Jeszcze przed świętami o konkursie nikt nie wspominał. Szefem PKO BP miał zostać Kazimierz Marcinkiewicz, który nie zgodził się na powrót do rządu. Jednak po medialnych atakach minister skarbu zmienił decyzję. Ekonomiści zarzucali Marcinkiewiczowi przede wszystkim brak doświadczenia. Ogłoszenie o konkursie na prezesa PKO BP ukaże się we wtorek. Nie ma w nim ani słowa o wymogu doświadczenia w bankowości. Kandydat musi za to „dawać rękojmię ostrożnego i stabilnego zarządzania bankiem, posiadać wyższe wykształcenie i doświadczenie zawodowe niezbędne do kierowania bankiem”. Zgłoszenia będą przyjmowane do 16 stycznia.

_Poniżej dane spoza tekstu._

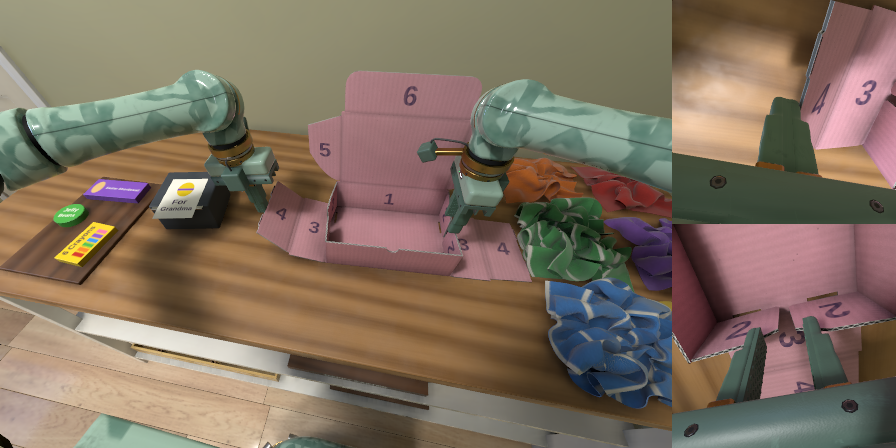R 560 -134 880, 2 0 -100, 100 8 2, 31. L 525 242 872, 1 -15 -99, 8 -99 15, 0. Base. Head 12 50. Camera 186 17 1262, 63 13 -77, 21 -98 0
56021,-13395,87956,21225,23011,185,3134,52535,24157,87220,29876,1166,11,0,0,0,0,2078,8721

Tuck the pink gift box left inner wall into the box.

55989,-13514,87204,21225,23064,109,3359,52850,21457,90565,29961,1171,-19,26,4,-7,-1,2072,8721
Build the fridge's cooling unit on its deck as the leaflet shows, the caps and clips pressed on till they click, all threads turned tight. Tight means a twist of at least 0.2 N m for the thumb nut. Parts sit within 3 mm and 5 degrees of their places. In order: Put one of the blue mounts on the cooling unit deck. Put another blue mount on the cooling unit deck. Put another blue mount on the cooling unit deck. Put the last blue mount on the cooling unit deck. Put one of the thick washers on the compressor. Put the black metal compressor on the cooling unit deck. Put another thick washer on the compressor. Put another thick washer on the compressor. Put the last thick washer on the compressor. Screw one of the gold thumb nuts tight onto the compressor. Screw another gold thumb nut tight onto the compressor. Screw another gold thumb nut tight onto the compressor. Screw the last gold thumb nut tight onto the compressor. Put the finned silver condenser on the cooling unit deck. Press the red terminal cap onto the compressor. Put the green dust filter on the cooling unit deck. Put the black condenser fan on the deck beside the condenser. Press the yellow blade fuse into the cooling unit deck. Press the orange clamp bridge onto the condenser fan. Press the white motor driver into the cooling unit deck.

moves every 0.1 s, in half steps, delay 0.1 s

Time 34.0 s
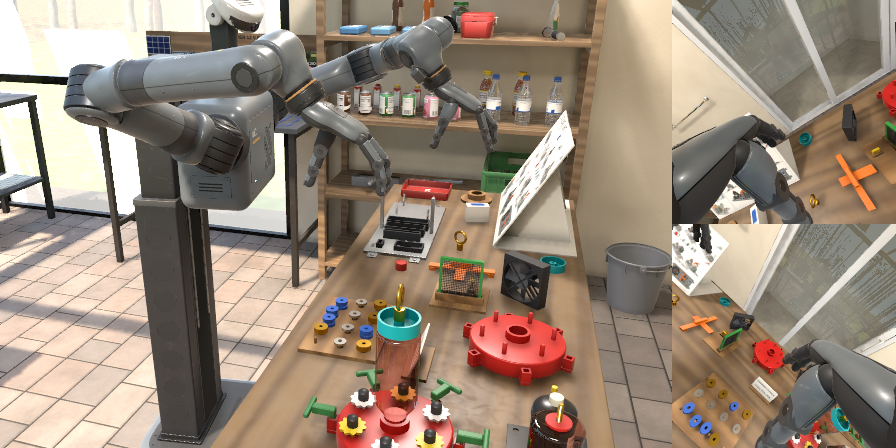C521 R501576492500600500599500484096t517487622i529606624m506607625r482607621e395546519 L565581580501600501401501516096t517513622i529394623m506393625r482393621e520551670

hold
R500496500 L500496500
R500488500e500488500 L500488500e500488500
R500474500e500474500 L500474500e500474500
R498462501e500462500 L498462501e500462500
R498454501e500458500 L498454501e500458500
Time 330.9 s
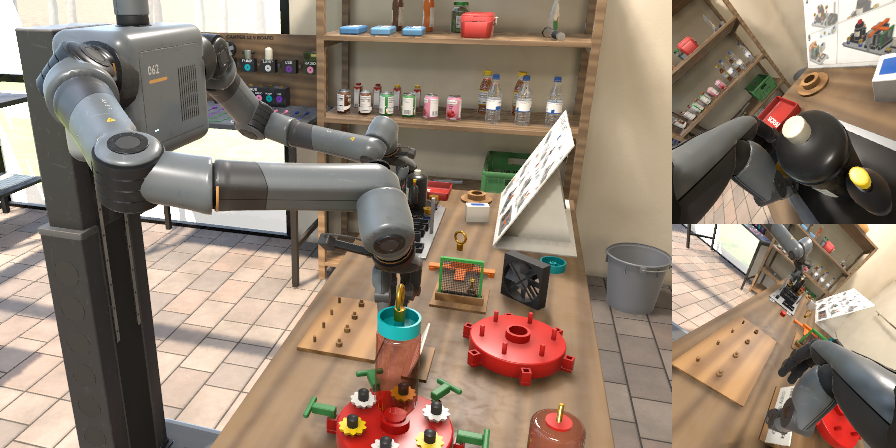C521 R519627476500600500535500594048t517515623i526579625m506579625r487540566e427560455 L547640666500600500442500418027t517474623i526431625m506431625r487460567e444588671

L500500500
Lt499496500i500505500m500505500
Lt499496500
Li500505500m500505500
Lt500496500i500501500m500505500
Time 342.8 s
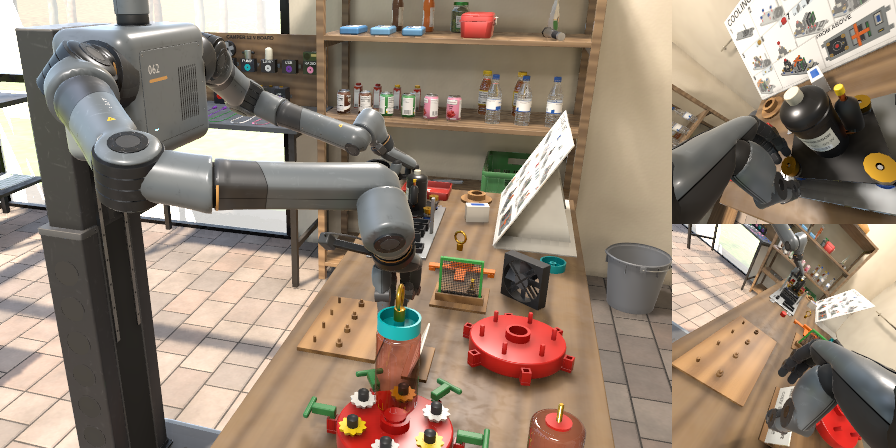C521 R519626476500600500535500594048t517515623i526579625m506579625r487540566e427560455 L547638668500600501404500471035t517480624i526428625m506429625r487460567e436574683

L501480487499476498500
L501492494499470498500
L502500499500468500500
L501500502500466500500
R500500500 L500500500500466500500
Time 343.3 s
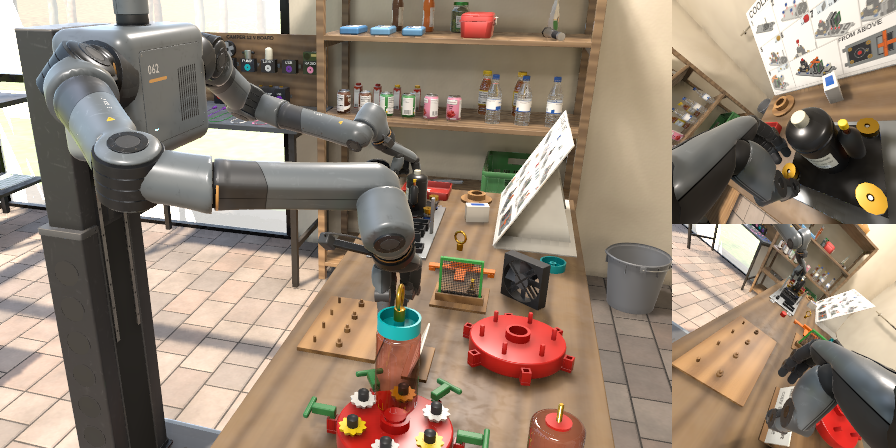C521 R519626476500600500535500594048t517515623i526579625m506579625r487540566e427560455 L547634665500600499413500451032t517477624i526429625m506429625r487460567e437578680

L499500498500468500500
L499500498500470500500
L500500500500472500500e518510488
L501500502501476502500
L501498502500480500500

Natomiast Marcinkiewicz od wtorku będzie doradzał p.o. prezesa Sławomirowi Skrzypkowi, jak sam mówi – „w sprawach nowej strategii”. – Objęcie stanowiska doradcy nie otwiera Kazimierzowi Marcinkiewiczowi drogi do funkcji prezesa, bo nie jest ono kwalifikowane jako wymagane prawem doświadczenie na stanowisku kierowniczym – mówi Krzysztof Pietraszkiewicz, prezes Związku Banków Polskich.
– Jeżeli się nie ma kompetencji do tego, żeby być szefem jakiejś instytucji, to tym bardziej nie ma się kompetencji, by być doradcą szefa takiej instytucji – kwituje Adam Szejnfeld (PO).